Eckstein MP, Schoonveld W, Zhang S, Mack S, Akbas E. Vision Res. 2015; 113: 137-154.

Affiliation

Department of Psychological and Brain Sciences, University of California, Santa Barbara, CA 93106-9660, United States. Electronic address: eckstein@psych.ucsb.edu.

Copyright

(Copyright © 2015, Elsevier Publishing)

DOI

10.1016/j.visres.2015.05.016

PMID

26093154

Abstract

Rewards have important influences on the motor planning of primates and the firing of neurons coding visual information and action. When eye movements to a target are differentially rewarded across locations, primates execute saccades towards the possible target location with the highest expected value, a product of sensory evidence and potentially earned reward (saccade to maximum expected value model, sMEV).

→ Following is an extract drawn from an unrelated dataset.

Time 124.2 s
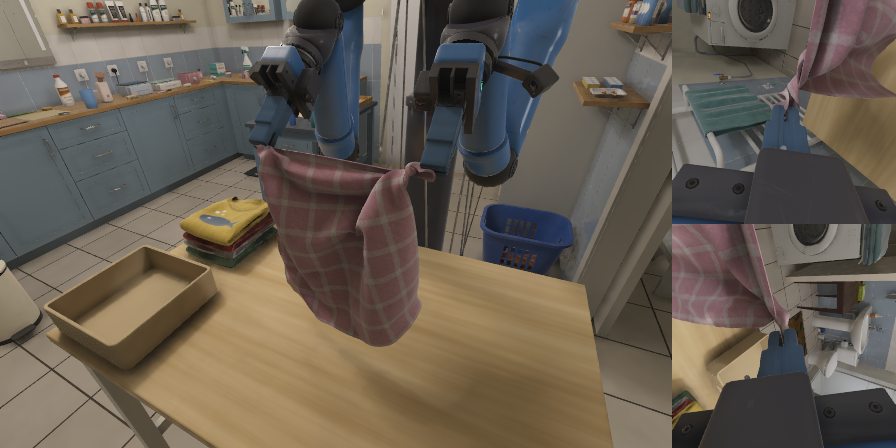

Yet, in the natural world eye movements are not directly rewarded. Their role is to gather information to support subsequent rewarded search decisions and actions. Less is known about the effects of decision rewards on saccades. We show that when varying the decision rewards across cued locations following visual search, humans can plan their eye movements to increase decision rewards. Critically, we report a scenario for which five of seven tested humans do not preferentially deploy saccades to the possible target location with the highest reward, a strategy which is optimal when rewarding eye movements. Instead, these humans make saccades towards lower value but clustered locations when this strategy optimizes decision rewards consistent with the preferences of an ideal Bayesian reward searcher that takes into account the visibility of the target across eccentricities. The ideal reward searcher can be approximated with a sMEV model with pooling of rewards from spatially clustered locations. We also find observers with systematic departures from the optimal strategy and inter-observer variability of eye movement plans. These deviations often reflect multiplicity of fixation strategies that lead to near optimal decision rewards but, for some observers, it relates to suboptimal choices in eye movement planning.